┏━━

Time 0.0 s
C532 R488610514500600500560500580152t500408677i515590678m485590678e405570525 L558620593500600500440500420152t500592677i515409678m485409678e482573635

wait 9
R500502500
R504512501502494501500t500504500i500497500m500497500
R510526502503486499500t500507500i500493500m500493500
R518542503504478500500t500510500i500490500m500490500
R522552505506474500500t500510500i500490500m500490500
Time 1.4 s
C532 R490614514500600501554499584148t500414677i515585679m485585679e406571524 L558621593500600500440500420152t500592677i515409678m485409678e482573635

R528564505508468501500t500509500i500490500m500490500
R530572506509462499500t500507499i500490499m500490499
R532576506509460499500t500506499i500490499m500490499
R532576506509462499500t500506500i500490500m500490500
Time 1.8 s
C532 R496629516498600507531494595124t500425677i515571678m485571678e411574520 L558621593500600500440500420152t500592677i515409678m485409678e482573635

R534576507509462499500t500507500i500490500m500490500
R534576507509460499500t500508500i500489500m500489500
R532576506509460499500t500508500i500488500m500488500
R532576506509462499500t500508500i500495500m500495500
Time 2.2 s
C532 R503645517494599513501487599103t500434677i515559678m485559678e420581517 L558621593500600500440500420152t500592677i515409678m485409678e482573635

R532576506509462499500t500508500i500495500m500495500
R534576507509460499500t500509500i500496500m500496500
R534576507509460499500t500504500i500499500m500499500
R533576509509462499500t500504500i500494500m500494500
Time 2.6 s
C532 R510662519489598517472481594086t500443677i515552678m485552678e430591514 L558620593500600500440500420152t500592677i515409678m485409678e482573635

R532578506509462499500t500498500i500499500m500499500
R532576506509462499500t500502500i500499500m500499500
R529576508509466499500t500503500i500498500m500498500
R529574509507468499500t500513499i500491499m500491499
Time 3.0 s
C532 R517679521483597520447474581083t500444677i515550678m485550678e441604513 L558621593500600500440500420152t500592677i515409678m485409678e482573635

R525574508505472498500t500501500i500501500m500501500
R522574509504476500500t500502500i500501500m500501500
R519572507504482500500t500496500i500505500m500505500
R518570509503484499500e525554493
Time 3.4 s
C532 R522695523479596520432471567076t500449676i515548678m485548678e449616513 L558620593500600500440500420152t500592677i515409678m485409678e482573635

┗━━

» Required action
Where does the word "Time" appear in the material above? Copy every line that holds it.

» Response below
Time 0.0 s
Time 1.4 s
Time 1.8 s
Time 2.2 s
Time 2.6 s
Time 3.0 s
Time 3.4 s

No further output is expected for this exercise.